"Silence": And Questions of Faith and Suffering

Note: This post will feature light spoilers.

“Silence,” the latest effort from Martin Scorsese is, first and foremost, a masterpiece. The filmmaker’s incredible skill for mining dramatic character moments is in full display here, as the story follows the story of two Jesuit priests on a mission to Japan. Their job isn’t primarily to share the gospel, but to find and retrieve their mentor, Father Ferreira, who they hear has apostatized from the faith. The film follows the harrowing journey of the two, Father Rodriguez and Gruppe, who find themselves amongst Japanese villagers who follow Christ in secret. 

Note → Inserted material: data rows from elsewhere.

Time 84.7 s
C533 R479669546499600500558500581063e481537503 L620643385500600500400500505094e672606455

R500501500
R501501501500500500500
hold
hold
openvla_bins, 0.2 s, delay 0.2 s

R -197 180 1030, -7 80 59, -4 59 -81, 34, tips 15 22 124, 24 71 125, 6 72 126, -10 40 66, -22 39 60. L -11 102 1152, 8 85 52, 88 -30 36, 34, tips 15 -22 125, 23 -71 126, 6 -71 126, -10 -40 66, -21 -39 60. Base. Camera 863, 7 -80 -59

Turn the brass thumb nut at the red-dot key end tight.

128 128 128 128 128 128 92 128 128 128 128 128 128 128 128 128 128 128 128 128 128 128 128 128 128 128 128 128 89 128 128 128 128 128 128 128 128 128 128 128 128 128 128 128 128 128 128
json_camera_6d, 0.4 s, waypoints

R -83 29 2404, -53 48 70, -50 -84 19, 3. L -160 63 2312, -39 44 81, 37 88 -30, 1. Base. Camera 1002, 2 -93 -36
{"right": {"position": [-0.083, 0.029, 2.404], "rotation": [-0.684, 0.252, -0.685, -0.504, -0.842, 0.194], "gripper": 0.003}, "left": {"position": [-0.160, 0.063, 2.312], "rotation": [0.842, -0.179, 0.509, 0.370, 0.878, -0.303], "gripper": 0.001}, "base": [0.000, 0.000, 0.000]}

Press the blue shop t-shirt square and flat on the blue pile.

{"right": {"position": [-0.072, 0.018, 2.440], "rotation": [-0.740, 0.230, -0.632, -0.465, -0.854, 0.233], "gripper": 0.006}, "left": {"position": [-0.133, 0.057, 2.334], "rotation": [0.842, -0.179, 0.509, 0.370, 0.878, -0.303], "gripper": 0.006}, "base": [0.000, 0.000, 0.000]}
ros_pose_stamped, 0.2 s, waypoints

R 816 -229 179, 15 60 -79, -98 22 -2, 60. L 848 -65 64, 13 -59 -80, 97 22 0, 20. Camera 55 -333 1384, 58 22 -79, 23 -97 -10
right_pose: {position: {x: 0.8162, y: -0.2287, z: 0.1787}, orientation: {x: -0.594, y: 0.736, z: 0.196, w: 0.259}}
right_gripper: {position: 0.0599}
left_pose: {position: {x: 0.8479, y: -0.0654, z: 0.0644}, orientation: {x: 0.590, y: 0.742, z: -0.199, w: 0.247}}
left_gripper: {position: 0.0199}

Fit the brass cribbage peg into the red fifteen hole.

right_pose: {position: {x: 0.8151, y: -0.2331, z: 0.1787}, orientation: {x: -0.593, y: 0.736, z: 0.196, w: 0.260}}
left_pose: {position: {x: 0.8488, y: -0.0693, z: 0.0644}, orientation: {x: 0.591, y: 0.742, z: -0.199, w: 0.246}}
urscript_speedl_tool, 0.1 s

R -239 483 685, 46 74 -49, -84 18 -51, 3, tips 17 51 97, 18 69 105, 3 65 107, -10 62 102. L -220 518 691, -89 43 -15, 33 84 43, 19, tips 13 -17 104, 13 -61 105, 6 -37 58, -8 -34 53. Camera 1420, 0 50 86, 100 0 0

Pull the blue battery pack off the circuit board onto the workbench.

They worship at night, quietly, to avoid drawing the attention of the Japanese inquisitors, who ruthlessly hunt down Christians and brutally torture and murder them for their faith. Those who were willing to deny their faith in Jesus were compelled to step on a bronze image of the Christ, and to spit on crosses as an act of rejection. This is a fairly common occurence, until the arrival of the priests, whose presence draws the extra attention of the inquisitors. These Christian hunters eventually capture the priests, and punish the villagers mercilessly in front of them. They offered to spare the lives of these Japanese believers, only if the priests apostatize, and deny their Christ. The film depicts in graphic detail the emotional and spiritual struggle that these priests go through. It is a sobering story of the cost of faith, and the suffering that may come from persecution. There is one scene in this film that left me sobbing openly, the powerful images on the screen hitting very, very close to home for me, as a Christian.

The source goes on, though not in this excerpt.